Он бурно салютовал новостями: зашивон Чана отсидел на «губе» червонец за то, что слинял с наряда к бабе; новый взводный ведет себя скромно — службу понял; дембель далек, но неизбежен; калым хороший и на хавку хватает; подходит раз старшина и говорит: а я ему и… представляешь? Гы-гы… От ментов уже и бензином хрен откупишься, салабоны на службу забивают — вот на днях одного борзого гасили, а первую в гарнизоне шлюху Лильку нашли голую утром в спортгородке третьей роты пьяную вдрыб… И собирается он после армады педагогом в школу — мужиков теперь ценят, зарплату повысили. И два месяца отпуск.
— А ты куда, зёма, после армады? — вывел он меня из дремы.
Я осоловело повел башкой, как ворона, потерявшая во сне равновесие на суку, и вяло каркнул:
— В кооператив «Половые услуги», — и, скучающе обозрев прыгающий за окном пейзаж, ляпнул абы что: — А вот Пыжиков — актером у нас!
Зёма чуть не переехал трехэтажный дом на обочине.

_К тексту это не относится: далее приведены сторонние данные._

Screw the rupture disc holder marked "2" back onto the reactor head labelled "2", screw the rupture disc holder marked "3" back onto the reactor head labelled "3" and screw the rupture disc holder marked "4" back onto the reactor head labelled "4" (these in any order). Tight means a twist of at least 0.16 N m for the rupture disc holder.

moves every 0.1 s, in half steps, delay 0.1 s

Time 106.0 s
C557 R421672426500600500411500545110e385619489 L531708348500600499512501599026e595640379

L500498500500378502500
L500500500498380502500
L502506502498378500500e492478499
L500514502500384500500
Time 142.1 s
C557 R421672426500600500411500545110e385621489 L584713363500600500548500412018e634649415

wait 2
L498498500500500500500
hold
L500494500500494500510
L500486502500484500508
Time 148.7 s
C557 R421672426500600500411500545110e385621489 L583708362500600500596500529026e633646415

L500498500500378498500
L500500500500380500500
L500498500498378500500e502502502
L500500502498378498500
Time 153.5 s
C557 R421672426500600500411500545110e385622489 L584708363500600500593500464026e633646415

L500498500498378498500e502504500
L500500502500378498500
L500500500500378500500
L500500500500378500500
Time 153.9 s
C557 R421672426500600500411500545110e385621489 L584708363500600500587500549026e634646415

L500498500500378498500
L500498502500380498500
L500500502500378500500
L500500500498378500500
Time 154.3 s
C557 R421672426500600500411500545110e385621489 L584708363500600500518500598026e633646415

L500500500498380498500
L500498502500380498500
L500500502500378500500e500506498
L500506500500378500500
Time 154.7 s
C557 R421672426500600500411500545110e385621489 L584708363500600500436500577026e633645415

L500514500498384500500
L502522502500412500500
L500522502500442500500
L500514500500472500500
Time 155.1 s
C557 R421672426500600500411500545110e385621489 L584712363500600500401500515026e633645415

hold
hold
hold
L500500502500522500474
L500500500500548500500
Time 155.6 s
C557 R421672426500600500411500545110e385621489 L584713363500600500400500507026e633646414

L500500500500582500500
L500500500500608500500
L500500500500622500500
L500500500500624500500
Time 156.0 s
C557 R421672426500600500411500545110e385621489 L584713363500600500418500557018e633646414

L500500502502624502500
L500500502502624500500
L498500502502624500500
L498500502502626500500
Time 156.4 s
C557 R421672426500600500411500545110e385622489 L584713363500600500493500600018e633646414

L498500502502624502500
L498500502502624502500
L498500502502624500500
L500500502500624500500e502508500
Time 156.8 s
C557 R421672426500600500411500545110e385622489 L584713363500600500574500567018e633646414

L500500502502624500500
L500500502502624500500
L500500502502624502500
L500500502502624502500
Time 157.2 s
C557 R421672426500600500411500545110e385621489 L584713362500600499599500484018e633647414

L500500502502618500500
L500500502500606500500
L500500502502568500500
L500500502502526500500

— Кем?! — На дорогу он больше не смотрел: поворачивал свой рубильник либо на меня, либо на заерзавшего Пыжикова.
— В натуре? Не свистите, а то улетите!
— Не… зуб даю, — поклялся я.
— Бичи… в натуре?
Пыжиков наконец подтвердил:
— Я закончил Щукинское училище. Это театральное такое есть. В Москве.
— Я тащусь и хренею с вас, бичи. Веревки! И кого ж ты там играл?
Пыжиков сидел нахохлившийся, как умирающий голубь.
Голубь всегда умирает красиво.
Сожмется в комок, приподнимет что есть силы крылья и щурится в напряжении, будто хочет продохнуть что-то, тяжесть какую-то в груди рассосать. Знает, не взлетит и перышком не дрогнет. На мокрый асфальт, что под мраморной лапкой, даже не взглянет — только в себя. И дернется вдруг, взметнет крылья, ослепив белыми подкрылками, вывернется назад и замрет. Будто пуля его сорвала, как цветок с поля небес, будто вырвали его из полета, будто умер он в небе, и не асфальту его судить. Так и сожмет его костлявая рука, ослабив порыв, пригладив перья, открыв нешумный рынок для червячков и мошек. Но это уже будет не голубь, а немножко мяса и спички костей. Этого не жалко. По-настоящему можно жалеть только красивое. Остальное — не впечатляет.
— Актер, я тащусь. — Зёма фыркал, как яичница на сковородке. — На сцене раз прохреначил, и все соски твои — капец! Милый, а кого ж ты будешь играть после армады?
Пыжиков дернул левым плечом и сощурился, будто сунулся в заброшенный хате лицом в паутину.
— Не знаю. Никого не буду.
— А почему, зёма?
«Зилок» ревел, форсируя распутицу. В кабине была Африка. Зёма курил, и сизый дым вздымался к потолку. Зёма орал вопросы с радостным лицом. Я созерцал дорогу, молясь, чтобы малоподвижные пенсионеры не покидали свой очаг или не приближались к этой дороге. Пыжиков что-то тихо отвечал. Зёма с первого раза не всасывал — Пыжиков повторял еще раз, проще, а когда зёма еще раз раскрывал свою пасть: «А?!» — вообще кричал что-то несуразное:
— Мне ничего не надо. Я потом хочу… Может, в лес уехать… Рыбу ловить. Молчать.
— Чего?
— Не хочу ничего! — Мне казалось, что Пыжиков сейчас заплачет. — В лес хочу! Один!
— А?!
— В лес хочу!!! — кричал сумасшедший Пыжиков.